MemRegion certainly can be repurposed by other clients, as  
MemRegionManager (which constructs MemRegion objects) doesn't rely on  
the rest of the path-sensitive engine.  MemRegions conceptually  
represent abstract chunks of memory.  For example, a VarRegion  
represents the memory associated with a given variable.  Regions can  
be layered on top of each other to represent field and array accesses,  
casts, and so forth.  MemRegions are constructing on demand by  
GRExprEngine when it evaluates casts, pointer decays, and so forth.   
MemRegions are uniqued by MemRegionManager.  For example, when you  
request the MemRegion for a given VarDecl, you will always get the  
same MemRegion*.

In your example above, I'm not certain if ID* symbols are the values  
bound to locations or the locations themselves.  If they are the  
locations, then you'd have:

   ID1 => VarRegion(ptr)
   ID2 => FieldRegion(VarRegion(temp), a)
   ID3 => FieldRegion(VarRegion(temp), b)

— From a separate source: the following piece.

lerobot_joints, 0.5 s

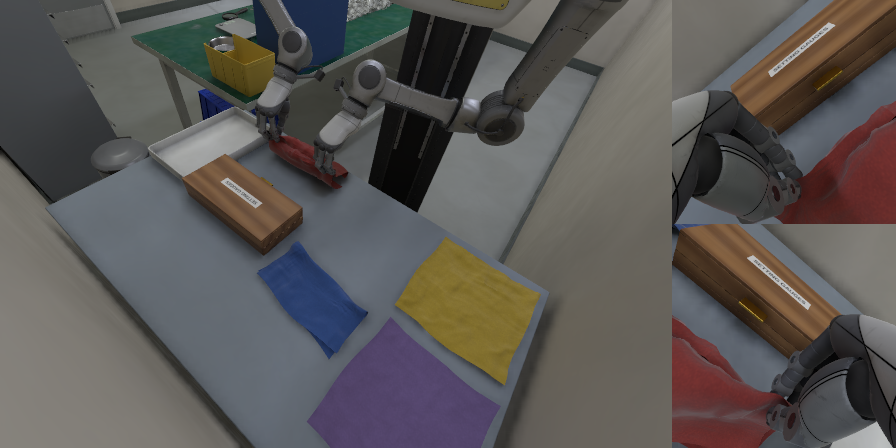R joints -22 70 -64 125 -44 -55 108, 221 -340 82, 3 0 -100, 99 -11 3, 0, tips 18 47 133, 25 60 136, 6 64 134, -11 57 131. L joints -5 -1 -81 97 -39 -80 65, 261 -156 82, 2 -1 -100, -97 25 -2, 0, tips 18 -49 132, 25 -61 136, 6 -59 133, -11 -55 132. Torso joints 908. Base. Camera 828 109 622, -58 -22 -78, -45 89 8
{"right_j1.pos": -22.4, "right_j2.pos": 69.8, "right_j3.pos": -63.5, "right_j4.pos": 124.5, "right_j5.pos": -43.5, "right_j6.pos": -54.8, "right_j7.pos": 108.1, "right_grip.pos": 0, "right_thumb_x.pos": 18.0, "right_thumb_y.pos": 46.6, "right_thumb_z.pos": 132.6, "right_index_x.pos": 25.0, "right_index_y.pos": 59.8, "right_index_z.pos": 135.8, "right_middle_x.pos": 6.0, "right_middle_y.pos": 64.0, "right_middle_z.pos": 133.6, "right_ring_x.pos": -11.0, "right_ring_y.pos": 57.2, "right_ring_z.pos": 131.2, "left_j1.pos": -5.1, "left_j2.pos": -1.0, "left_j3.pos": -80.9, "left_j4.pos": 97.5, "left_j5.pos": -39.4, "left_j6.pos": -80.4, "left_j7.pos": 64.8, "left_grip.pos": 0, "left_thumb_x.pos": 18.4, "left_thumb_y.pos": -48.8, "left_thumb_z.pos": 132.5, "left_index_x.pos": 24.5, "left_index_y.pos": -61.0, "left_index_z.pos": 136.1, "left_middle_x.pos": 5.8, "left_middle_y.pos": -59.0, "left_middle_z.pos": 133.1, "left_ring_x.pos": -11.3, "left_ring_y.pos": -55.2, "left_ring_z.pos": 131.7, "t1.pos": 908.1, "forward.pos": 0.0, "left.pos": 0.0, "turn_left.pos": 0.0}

Now if ID* represent values, you're going to need something else  
besides MemRegions to keep track of location -> value bindings.  For  
example:

> *sink = ptr->b;   // function detects ID1 for ptr: expand to *sink =  
> (&temp)->b:

To get this reasoning, you need to keep track of the binding:

    VarRegion(ptr)  =>  VarRegion(temp)

which would cause the l-value of 'ptr->b' to evaluate to:

    FieldRegion(VarRegion(temp), b)

Then the r-value of 'ptr->b' expands to whatever value you track for  
the field 'b' of 'temp'.

In general, I'm not certain how much value flow logic you plan on  
implementing.  MemRegions themselves don't represent the values of  
expressions, but rather memory locations (which some expressions may  
evaluate to).  The path-sensitive engine uses SVals (short for  
"symbolic values") to represent what the symbolic result of evaluating  
an expression.  As you'll see, SVals can represent "locations" and  
"non-locations", and "locations" include MemRegions.

I guess it's not clear to me how much symbolic evaluation you plan on  
doing.  If your analysis isn't path-sensitive, how do plan on handling  
confluence points in the CFG (and loops)?

Ted